Już za 3 dni maraton w Amsterdamie. W kolejnym tygodniu po powrocie będę mógł spokojnie podsumować pierwszy rok realizacji projektu Korona z Marzeń. Ostatni wyjazd w tym roku trochę różni się od pozostałych. Przede wszystkim jedzie ze mną cała rodzina, na której doping liczę bardzo w czasie biegu. Ponadto, w porównaniu do poprzednich wyjazdów ten jest stosunkowo krótki. Wyjeżdżamy w czwartek późnym wieczorem, w domu będziemy już w poniedziałek rano.
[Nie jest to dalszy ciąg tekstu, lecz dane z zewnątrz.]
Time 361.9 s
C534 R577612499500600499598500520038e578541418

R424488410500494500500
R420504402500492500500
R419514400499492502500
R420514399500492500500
Po drodze do stolicy Holandii odwiedzimy wzgórze Vaalserberg 322 m, należące do Korony Europy. Jest to najwyższy punkt Holandii, położony w odległości około 20 metrów od trójstyku granic Holandii, Belgii i Niemiec. Obecnie Vaalserberg jest atrakcją turystyczną. Znajdują się na nim dwie wieże widokowe, restauracje oraz labirynt.
W sobotę będziemy już w Amsterdamie, odbiorę pakiet startowy, a resztę dnia spędzimy na zwiedzaniu miasta. Mam nadzieję, że pogoda pozwoli trochę pospacerować wzdłuż sławnych kanałów i uda się zobaczyć parę ciekawych miejsc.
W niedzielę o 9.30 ze stadionu olimpijskiego wyruszę na trasę kolejnego maratonu. Prognozy pogody na ten dzień są obiecujące, ma być około 12 – 15 stopni i możemy liczyć na trochę słońca.
Po dobrym biegu w Berlinie mam ochotę podjąć ryzyko i pobiec po swój rekord życiowy w maratonie. Do poprawy mam wynik ze swojego pierwszego maratonu, który pobiegłem we Wrocławiu w 2006 roku w czasie 3:51.23. Nie mam pojęcia jednak, jak zachowa się mój organizm po tak krótkiej przerwie po Maratonie Berlińskim. Co prawda trzy tygodnie poświęciłem na solidną regenerację i lekki trening, ale jeszcze nigdy nie biegłem tak długiego dystansu w tak krótkim odstępie czasu. Decyzję, w jakim tempie pobiec, podejmę pewnie w niedzielę rano po ocenie samopoczucia tuż przed startem.